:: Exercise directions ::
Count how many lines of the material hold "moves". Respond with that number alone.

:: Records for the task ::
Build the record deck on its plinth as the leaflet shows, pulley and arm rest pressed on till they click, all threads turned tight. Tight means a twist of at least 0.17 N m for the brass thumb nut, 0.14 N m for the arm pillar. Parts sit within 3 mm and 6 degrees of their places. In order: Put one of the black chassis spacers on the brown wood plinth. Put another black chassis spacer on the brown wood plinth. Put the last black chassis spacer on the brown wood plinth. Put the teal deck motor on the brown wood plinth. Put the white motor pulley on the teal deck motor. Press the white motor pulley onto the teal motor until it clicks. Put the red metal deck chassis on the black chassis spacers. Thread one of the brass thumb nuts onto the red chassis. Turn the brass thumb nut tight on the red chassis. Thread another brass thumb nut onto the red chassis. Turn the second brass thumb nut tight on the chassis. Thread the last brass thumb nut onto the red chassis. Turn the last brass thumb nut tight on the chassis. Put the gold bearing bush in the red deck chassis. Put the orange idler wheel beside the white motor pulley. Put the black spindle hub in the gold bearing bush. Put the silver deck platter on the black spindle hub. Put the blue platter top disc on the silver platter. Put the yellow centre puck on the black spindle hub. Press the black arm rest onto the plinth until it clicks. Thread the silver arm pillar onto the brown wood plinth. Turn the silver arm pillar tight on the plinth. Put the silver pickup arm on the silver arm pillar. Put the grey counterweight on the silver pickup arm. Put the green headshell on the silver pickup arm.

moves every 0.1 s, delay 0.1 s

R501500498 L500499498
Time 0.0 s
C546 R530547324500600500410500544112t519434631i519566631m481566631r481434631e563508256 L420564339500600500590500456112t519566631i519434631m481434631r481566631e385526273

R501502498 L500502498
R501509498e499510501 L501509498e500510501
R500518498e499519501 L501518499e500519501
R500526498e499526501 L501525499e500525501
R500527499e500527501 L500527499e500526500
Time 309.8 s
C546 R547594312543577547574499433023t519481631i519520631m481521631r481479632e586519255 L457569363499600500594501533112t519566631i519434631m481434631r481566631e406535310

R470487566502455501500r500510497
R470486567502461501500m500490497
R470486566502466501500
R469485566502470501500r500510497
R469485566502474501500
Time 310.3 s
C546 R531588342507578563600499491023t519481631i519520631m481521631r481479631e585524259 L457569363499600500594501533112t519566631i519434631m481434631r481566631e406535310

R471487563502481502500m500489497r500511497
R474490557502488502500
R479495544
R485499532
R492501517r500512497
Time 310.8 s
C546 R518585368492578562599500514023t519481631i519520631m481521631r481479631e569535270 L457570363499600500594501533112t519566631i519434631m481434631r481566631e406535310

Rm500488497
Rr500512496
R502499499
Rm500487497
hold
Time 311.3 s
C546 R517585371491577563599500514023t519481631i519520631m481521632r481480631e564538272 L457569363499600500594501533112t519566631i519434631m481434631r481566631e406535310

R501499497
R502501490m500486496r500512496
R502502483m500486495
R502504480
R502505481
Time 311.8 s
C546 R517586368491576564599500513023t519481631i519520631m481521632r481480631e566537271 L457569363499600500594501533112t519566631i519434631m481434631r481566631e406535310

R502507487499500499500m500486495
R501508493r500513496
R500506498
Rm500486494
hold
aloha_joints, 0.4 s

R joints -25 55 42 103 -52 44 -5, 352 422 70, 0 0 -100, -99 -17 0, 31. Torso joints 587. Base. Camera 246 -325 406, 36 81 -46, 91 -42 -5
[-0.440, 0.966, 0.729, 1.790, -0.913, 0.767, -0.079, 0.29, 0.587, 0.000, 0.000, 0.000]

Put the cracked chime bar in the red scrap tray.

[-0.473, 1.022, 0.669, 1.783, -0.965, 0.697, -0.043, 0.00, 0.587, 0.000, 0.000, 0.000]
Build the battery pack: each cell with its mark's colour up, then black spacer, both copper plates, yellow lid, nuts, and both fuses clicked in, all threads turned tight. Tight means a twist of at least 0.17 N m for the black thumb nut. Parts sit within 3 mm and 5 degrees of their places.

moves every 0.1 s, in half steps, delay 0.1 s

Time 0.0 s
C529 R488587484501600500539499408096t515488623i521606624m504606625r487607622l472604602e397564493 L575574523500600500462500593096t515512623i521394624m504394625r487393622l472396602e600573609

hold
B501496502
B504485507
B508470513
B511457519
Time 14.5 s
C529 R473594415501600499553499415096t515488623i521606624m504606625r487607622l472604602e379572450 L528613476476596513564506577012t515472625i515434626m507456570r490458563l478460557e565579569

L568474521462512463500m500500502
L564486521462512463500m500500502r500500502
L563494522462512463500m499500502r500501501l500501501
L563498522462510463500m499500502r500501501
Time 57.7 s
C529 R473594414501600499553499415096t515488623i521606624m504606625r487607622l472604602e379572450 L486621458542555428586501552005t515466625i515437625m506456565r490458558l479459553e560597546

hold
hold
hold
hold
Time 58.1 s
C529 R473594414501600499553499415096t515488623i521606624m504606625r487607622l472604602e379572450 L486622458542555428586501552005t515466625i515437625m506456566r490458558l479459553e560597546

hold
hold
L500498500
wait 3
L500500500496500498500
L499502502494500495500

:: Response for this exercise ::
2